Under the terms of the agreement, Janssen has the right to enter into an exclusive license agreement for CAP-1002 at any time until sixty days following delivery by Capricor of the six-month follow-up results from Phase 2 of Capricor's ALLSTAR clinical trial for CAP-1002. If Janssen exercises its option rights, Capricor will be eligible to receive up to $325 million in additional payments. In addition, a royalty would be paid on commercial sales of CAP-1002. According to Capricor CEO, Dr. Linda Marbán, the Phase 1 Caduceus study, which involved 14 patients, showed reductions of infarct size of 25 percent at six months and 40 percent at one year. The ALLSTAR trial will involve 300 patients.
"This collaboration with Janssen, one of the worlds largest and most respected healthcare companies with a strong presence in cardiovascular and metabolism, is a tremendous milestone for Capricor Therapeutics and an important validation of our lead product, CAP-1002, and the underlying science. We are proud to be working with Janssen to support the continued development of CAP-1002 and for the additional non-dilutive capital to further our research and development that will add to our pipeline," said Marbán, adding that, in her view, Janssen’s regenerative team is unrivaled. “Maybe the most important take-away is that this collaboration with such an outstanding team is an external validation of Capricor technology.”
Marbán explains that the advantage of an allogeneic cardiosphere-derived cell (CDC) is that its development can be closely controlled while, at the same time, being less costly than using a patient’s own cells. “A CDC is a cell derived from a donor heart,” she notes, “when it cannot be used for transplantation. We take the heart back to the lab, section it and culture it. During the process, we melt them like a snowball.” Otherwise, she notes, injecting the cells through a cardiac catheter would be like “flushing a bowling ball down the toilet. Our cells work by going in and acting as a drug. In effect, they tell the local environments to get in and fix the problem. Within a month, they’re gone from the recipient’s system.”

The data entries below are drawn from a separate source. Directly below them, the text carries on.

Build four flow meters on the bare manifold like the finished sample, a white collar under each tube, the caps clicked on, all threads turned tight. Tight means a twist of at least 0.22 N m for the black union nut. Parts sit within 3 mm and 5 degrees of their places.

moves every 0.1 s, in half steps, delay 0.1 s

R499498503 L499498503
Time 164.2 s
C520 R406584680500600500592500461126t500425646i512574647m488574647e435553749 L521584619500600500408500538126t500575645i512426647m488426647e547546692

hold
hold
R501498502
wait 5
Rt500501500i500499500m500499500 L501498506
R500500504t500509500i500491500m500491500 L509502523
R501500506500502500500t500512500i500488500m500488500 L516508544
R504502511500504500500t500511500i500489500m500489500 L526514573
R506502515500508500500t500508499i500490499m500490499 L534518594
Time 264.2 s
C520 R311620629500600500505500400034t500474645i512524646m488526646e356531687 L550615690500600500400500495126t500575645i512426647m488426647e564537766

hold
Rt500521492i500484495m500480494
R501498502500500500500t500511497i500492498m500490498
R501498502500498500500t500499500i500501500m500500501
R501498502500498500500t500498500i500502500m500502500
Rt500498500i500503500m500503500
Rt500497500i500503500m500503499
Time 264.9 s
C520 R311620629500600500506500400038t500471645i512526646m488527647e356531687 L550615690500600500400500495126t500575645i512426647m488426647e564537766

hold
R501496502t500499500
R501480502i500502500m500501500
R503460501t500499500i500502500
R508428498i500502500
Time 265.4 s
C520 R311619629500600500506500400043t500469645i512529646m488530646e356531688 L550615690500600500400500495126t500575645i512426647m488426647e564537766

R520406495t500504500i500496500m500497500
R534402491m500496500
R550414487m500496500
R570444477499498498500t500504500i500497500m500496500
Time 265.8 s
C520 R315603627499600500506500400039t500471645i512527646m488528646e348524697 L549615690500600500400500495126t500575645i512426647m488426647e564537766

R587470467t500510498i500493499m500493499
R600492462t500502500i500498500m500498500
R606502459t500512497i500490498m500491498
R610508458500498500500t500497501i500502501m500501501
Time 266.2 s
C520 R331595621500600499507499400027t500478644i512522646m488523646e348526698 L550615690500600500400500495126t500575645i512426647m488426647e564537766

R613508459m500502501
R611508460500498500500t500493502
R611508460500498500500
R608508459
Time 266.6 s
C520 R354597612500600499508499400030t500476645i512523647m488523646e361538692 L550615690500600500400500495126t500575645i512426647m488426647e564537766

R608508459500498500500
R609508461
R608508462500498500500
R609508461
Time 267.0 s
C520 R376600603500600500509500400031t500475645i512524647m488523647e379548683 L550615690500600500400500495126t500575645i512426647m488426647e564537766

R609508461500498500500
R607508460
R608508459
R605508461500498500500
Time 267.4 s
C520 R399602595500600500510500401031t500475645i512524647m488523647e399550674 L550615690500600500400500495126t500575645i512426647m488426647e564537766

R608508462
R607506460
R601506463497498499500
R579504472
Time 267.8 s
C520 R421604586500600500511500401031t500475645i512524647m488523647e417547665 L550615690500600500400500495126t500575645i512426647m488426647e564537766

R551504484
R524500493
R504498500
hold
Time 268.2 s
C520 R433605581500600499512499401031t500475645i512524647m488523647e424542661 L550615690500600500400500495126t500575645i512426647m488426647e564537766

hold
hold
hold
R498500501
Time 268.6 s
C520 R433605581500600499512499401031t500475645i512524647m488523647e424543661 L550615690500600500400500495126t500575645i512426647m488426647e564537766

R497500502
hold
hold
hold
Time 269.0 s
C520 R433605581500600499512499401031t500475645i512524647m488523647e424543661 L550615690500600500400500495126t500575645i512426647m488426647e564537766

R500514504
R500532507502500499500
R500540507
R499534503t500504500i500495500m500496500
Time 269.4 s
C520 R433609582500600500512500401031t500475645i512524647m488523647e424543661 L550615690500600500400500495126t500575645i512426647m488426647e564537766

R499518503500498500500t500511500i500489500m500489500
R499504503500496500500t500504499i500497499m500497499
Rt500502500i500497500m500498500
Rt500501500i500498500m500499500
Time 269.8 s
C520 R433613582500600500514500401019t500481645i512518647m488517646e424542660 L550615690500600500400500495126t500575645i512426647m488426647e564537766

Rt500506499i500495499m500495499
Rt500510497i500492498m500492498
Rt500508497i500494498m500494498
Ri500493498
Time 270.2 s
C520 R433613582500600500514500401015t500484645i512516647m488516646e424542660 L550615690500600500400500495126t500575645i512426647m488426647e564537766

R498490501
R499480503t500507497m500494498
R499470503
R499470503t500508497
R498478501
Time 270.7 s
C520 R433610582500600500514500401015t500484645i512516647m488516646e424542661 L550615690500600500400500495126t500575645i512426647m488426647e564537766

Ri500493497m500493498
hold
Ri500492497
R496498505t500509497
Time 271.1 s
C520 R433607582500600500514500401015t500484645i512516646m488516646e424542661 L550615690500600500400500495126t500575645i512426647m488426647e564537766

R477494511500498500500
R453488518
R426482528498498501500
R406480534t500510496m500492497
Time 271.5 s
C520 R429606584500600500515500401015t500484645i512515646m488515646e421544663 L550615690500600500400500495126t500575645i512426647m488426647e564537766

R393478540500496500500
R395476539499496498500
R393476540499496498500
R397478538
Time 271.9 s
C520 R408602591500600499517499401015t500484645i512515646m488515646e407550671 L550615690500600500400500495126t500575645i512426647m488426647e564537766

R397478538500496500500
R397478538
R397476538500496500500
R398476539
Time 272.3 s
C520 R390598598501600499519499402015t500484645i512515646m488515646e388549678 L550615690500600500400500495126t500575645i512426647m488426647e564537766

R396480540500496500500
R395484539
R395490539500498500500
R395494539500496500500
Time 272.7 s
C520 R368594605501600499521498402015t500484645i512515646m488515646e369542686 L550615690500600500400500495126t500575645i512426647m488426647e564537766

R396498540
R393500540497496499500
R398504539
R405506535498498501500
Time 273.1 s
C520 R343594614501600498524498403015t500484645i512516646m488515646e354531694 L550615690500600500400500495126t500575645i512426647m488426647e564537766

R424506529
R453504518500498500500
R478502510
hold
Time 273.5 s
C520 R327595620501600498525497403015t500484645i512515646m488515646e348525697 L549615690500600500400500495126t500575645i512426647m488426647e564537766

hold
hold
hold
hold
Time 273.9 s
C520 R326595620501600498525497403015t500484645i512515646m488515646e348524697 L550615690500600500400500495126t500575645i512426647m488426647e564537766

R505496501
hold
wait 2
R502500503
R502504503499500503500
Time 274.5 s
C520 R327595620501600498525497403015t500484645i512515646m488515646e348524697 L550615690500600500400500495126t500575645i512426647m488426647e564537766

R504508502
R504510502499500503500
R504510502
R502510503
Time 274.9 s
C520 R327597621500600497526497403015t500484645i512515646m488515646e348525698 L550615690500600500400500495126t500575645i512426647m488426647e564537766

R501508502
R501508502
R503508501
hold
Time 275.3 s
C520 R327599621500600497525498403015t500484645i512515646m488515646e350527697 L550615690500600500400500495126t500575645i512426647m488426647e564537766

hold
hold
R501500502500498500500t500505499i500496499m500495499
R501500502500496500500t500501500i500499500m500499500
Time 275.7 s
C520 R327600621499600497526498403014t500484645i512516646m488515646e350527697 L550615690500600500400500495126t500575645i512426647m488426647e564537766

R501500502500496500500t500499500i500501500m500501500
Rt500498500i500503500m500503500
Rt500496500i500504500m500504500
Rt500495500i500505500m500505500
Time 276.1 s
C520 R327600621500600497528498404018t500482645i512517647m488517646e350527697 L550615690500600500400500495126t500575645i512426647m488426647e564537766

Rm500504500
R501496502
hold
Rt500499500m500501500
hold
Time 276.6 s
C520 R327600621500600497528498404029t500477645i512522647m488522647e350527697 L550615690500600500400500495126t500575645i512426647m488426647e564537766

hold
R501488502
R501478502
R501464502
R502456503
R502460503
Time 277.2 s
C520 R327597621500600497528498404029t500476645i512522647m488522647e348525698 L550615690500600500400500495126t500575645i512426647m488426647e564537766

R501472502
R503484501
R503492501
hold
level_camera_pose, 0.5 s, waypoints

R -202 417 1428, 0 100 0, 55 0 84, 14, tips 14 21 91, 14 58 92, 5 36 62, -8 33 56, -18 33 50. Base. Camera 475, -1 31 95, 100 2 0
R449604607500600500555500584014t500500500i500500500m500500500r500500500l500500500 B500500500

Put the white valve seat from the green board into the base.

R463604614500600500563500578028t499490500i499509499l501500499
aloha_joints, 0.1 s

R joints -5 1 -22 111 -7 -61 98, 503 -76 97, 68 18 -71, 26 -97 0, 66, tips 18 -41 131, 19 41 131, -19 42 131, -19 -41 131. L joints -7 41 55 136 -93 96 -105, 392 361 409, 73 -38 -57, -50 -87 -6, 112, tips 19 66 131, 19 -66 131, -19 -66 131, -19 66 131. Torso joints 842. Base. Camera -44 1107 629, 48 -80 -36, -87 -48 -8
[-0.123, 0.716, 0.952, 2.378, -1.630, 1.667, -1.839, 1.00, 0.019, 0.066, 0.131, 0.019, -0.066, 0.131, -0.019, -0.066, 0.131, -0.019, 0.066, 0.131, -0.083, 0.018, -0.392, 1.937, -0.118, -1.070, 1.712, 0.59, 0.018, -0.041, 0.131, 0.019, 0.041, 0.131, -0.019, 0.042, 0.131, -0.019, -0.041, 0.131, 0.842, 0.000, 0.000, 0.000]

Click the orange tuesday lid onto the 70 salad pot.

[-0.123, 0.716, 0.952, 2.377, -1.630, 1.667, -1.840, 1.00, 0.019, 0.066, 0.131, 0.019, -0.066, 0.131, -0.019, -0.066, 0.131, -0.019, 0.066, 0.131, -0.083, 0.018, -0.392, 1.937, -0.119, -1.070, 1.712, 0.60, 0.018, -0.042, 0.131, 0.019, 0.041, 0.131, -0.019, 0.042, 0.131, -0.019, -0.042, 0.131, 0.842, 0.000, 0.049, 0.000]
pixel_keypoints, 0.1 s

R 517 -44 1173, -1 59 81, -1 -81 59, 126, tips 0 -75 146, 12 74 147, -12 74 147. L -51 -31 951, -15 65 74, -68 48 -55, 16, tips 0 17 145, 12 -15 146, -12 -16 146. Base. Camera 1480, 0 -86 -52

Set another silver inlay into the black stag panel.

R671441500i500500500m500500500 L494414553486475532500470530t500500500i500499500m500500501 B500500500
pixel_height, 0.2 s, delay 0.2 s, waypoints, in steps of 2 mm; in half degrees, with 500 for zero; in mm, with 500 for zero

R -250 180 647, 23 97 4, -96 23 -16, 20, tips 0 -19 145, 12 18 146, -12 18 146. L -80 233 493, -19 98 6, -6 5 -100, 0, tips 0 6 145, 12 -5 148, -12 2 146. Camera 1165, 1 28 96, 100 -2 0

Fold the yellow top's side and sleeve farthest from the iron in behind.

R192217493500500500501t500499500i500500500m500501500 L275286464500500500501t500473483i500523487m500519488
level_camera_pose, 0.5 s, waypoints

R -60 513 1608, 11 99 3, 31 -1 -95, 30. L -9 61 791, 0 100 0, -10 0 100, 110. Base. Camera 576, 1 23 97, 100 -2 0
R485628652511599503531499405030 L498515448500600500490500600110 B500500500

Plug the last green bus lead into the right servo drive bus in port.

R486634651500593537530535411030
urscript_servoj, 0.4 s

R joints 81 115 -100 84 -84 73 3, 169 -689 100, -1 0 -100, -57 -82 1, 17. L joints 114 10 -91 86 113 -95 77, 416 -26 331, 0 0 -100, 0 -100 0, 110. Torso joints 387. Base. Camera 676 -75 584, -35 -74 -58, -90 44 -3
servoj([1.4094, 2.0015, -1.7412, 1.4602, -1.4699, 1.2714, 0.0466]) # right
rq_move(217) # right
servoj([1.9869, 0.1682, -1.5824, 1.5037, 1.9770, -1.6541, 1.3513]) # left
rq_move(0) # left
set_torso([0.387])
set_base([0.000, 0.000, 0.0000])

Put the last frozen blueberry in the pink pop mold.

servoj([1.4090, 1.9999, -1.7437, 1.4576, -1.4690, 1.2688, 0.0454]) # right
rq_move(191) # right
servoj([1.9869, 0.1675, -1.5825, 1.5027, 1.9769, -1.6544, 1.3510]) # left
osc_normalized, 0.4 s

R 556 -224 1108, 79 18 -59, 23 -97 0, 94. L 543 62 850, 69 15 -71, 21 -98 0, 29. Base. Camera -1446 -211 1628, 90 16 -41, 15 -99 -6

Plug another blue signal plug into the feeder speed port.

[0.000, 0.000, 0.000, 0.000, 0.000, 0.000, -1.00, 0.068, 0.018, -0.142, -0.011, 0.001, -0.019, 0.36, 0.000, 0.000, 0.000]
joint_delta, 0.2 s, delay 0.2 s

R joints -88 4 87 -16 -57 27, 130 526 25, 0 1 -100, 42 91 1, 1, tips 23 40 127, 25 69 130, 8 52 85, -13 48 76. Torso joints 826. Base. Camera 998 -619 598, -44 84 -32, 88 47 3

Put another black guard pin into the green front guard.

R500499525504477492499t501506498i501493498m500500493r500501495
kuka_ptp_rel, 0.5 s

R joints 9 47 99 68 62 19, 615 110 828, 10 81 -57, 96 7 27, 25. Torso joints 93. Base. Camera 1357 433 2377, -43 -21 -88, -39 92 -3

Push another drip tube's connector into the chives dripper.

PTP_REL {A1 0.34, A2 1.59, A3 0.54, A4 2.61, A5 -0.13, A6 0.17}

Capricor Therapeutics, Inc. is a publicly traded biotechnology company focused on the development of novel therapeutics to prevent and treat heart disease. The company has two leading product candidates: CAP-1002 and Cenderitide. The company was formed through the November 2013 merger between Capricor, Inc., a privately held company whose mission is to improve the treatment of heart disease by commercializing cardiac stem cell therapies for patients, and Nile Therapeutics, Inc., a clinical-stage biopharmaceutical company developing innovative products for the treatment of cardiovascular diseases.
CAP-1002, Capricor's lead product candidate, is a proprietary allogeneic adult stem cell therapy for the treatment of heart disease. The product is derived from donor heart tissue. The cells are expanded in the laboratory using a specialized process and then introduced directly into a patient's heart via infusion into a coronary artery using standard cardiac catheterization techniques.
CAP-1002 is currently not an approved product and is strictly for investigational purposes.